Make it Personal
“Accept Jesus Christ as your personal savior.” We’ve heard it all our lives. It rolls glibly off the tongue of the nominal Christian. Of course, there is more to the new birth than a verbal assent to accept Christ. Jesus told Nicodemus to be born of the water and the Spirit. Peter preached the first sermon at the inauguration of the church in which he called for repentance, baptism, and the infilling of the Holy Spirit. (Acts 2:38). But, let’s go back to the personal part. This is the pill that gets stuck in the throat. We can talk all day about the idea of sin, the love of God for the sinner, the pain of Calvary and the efficacy of the blood of Jesus. We can argue over soteriology, redemption, atonement, propitiation and the like, ad nauseam, yet, never feel the impact of opining on these very subjects. But, anything that is not personal is not real.

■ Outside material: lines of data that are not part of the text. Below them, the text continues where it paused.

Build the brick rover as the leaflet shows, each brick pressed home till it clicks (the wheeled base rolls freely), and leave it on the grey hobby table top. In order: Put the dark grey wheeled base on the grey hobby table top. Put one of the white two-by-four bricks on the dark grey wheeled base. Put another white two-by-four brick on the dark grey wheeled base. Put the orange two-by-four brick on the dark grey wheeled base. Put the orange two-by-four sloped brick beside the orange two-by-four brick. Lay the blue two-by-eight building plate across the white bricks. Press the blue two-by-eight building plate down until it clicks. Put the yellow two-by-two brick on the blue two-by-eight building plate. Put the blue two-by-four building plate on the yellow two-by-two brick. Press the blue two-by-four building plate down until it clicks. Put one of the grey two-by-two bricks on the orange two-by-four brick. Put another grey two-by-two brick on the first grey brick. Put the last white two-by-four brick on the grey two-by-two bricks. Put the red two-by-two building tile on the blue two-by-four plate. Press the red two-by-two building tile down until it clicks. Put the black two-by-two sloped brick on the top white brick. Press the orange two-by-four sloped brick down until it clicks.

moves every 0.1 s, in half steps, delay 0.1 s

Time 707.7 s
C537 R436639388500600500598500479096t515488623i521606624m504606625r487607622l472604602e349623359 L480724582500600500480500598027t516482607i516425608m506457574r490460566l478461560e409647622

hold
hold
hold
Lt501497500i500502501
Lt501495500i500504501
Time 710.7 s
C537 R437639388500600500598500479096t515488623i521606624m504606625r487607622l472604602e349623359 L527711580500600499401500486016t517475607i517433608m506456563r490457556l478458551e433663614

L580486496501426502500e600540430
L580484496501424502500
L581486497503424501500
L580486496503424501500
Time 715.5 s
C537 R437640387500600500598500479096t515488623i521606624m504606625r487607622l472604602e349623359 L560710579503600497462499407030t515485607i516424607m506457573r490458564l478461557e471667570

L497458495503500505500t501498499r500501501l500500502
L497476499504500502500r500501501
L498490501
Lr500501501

Take the Kate Steinle case. Juan Lopez-Sanchez, an undocumented immigrant who’d been deported five times, was accused of shooting Steinle, a 32-year-old woman as she walked on a San Francisco pier. The shooting set off a heated, national debate over sanctuary cities, immigration policies, legislative proposals, illegal alien statistics, gun control laws, and endless rancorous arguments over ideas and concepts. On and on it went. Eventually, the jury found Lopez-Sanchez not guilty. But the verdict and all the back-and-forth conversation did nothing to assuage the pain of Kate’s family. For them, it was personal. It was not a matter of statistics, social policy or immigration laws. Disengaged people can banter these topics about as much as they want, but at the end of the day, they can go home and forget about it. It’s just talk. There is no impact on their personal lives. Things like this don’t become real until your personal life is blown to smithereens by a senseless act that causes everybody else to yawn and order their mocha latte with triple sugar. They dismiss the matter as a routine entry in the daily log.
So it is with sin and salvation. As long as sin is generic, as long as evil is theoretical, as long as guilt is hypothetical, then it’s not real. If Jesus is not personal, however, He is just a story. If sin and salvation don’t have real-time meaning, they will never be fully appreciated. If we can relegate salvation to a long-ago, far-away tragedy, it will never be real. If we can confine the cross to the stale words of a memorized prayer, or the rhyming lyrics of a song, or the text of a clever sermon, or the seed thought of an interesting article, then it will never be real.
Make the cross personal to you. Understand that it was your sin that hammered the spikes into the hands and feet of Jesus. Recognize that your transgressions drove the spear into His side. Fully admit that it was your lying, cheating, stealing, fornication, abusive actions, pride, rebellion, greed, violence, slander, and so much more that crushed the life out of the Savior. That’s when it becomes personal. When it becomes personal, you will experience an epiphany, a revelatory moment, a soul awakening that will propel you into a dimension you never thought existed. Isn’t it strange? We want healing to be personal. We want deliverance, our daily interaction with Jesus, what’s going on in our marriage, our children, our job, our finances, our church, our ministry, our friendships, our situations in life to be personal.
If He is your Savior, make Him personal. It was your sin, on the cross. Own it. Claim it. Confess it. Spell it out. See His blood covering your sin. Hear your Savior speak your name. See His eyes fully engage your gaze. He’s more than a generic Savior. He’s more than a theologian’s lesson on soteriology. He’s your Savior. “Alas, and did my Savior bleed? And did my Sovereign die? Would He devote that sacred head for such a worm as I? Was it for sins that I had done, He groaned upon the tree? Amazing pity! grace unknown! And love beyond degree!